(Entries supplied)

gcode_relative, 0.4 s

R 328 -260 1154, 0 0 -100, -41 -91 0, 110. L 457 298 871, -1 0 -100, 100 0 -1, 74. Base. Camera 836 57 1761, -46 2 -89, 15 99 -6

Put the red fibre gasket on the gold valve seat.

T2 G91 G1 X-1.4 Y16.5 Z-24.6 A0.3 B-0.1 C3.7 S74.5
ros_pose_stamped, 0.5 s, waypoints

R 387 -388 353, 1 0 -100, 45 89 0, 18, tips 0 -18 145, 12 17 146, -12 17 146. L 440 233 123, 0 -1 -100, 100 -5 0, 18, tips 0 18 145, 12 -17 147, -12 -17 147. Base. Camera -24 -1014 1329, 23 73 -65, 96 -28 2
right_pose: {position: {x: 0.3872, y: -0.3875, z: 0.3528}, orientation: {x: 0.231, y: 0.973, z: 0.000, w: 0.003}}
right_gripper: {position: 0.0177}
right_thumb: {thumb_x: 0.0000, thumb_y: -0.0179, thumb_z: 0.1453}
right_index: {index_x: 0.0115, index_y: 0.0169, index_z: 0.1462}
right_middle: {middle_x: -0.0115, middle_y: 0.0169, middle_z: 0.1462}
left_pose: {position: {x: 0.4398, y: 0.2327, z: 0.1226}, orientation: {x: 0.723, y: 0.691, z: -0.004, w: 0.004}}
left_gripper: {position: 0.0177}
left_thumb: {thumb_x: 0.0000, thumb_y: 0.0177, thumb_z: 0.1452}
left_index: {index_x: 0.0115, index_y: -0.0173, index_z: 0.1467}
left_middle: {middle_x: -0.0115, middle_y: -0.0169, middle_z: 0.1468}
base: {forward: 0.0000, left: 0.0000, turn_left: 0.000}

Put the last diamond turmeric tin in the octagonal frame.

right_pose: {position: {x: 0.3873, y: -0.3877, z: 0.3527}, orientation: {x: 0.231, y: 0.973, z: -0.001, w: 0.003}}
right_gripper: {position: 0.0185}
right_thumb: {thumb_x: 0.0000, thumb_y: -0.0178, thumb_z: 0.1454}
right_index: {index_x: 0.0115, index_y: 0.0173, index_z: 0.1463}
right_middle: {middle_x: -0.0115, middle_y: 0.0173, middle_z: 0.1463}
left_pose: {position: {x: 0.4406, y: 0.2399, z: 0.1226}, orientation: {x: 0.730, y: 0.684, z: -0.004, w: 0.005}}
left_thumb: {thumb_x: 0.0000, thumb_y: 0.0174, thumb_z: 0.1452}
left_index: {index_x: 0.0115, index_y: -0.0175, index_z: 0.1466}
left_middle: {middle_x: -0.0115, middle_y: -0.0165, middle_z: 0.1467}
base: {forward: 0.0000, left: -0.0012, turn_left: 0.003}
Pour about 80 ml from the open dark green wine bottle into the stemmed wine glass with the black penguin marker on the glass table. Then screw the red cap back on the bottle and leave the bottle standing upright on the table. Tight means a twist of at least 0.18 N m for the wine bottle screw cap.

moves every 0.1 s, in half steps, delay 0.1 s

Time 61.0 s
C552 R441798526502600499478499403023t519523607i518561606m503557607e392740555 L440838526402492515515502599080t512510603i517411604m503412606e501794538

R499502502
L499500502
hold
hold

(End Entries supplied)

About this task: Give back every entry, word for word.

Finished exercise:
gcode_relative, 0.4 s

R 328 -260 1154, 0 0 -100, -41 -91 0, 110. L 457 298 871, -1 0 -100, 100 0 -1, 74. Base. Camera 836 57 1761, -46 2 -89, 15 99 -6

Put the red fibre gasket on the gold valve seat.

T2 G91 G1 X-1.4 Y16.5 Z-24.6 A0.3 B-0.1 C3.7 S74.5
ros_pose_stamped, 0.5 s, waypoints

R 387 -388 353, 1 0 -100, 45 89 0, 18, tips 0 -18 145, 12 17 146, -12 17 146. L 440 233 123, 0 -1 -100, 100 -5 0, 18, tips 0 18 145, 12 -17 147, -12 -17 147. Base. Camera -24 -1014 1329, 23 73 -65, 96 -28 2
right_pose: {position: {x: 0.3872, y: -0.3875, z: 0.3528}, orientation: {x: 0.231, y: 0.973, z: 0.000, w: 0.003}}
right_gripper: {position: 0.0177}
right_thumb: {thumb_x: 0.0000, thumb_y: -0.0179, thumb_z: 0.1453}
right_index: {index_x: 0.0115, index_y: 0.0169, index_z: 0.1462}
right_middle: {middle_x: -0.0115, middle_y: 0.0169, middle_z: 0.1462}
left_pose: {position: {x: 0.4398, y: 0.2327, z: 0.1226}, orientation: {x: 0.723, y: 0.691, z: -0.004, w: 0.004}}
left_gripper: {position: 0.0177}
left_thumb: {thumb_x: 0.0000, thumb_y: 0.0177, thumb_z: 0.1452}
left_index: {index_x: 0.0115, index_y: -0.0173, index_z: 0.1467}
left_middle: {middle_x: -0.0115, middle_y: -0.0169, middle_z: 0.1468}
base: {forward: 0.0000, left: 0.0000, turn_left: 0.000}

Put the last diamond turmeric tin in the octagonal frame.

right_pose: {position: {x: 0.3873, y: -0.3877, z: 0.3527}, orientation: {x: 0.231, y: 0.973, z: -0.001, w: 0.003}}
right_gripper: {position: 0.0185}
right_thumb: {thumb_x: 0.0000, thumb_y: -0.0178, thumb_z: 0.1454}
right_index: {index_x: 0.0115, index_y: 0.0173, index_z: 0.1463}
right_middle: {middle_x: -0.0115, middle_y: 0.0173, middle_z: 0.1463}
left_pose: {position: {x: 0.4406, y: 0.2399, z: 0.1226}, orientation: {x: 0.730, y: 0.684, z: -0.004, w: 0.005}}
left_thumb: {thumb_x: 0.0000, thumb_y: 0.0174, thumb_z: 0.1452}
left_index: {index_x: 0.0115, index_y: -0.0175, index_z: 0.1466}
left_middle: {middle_x: -0.0115, middle_y: -0.0165, middle_z: 0.1467}
base: {forward: 0.0000, left: -0.0012, turn_left: 0.003}
Pour about 80 ml from the open dark green wine bottle into the stemmed wine glass with the black penguin marker on the glass table. Then screw the red cap back on the bottle and leave the bottle standing upright on the table. Tight means a twist of at least 0.18 N m for the wine bottle screw cap.

moves every 0.1 s, in half steps, delay 0.1 s

Time 61.0 s
C552 R441798526502600499478499403023t519523607i518561606m503557607e392740555 L440838526402492515515502599080t512510603i517411604m503412606e501794538

R499502502
L499500502
hold
hold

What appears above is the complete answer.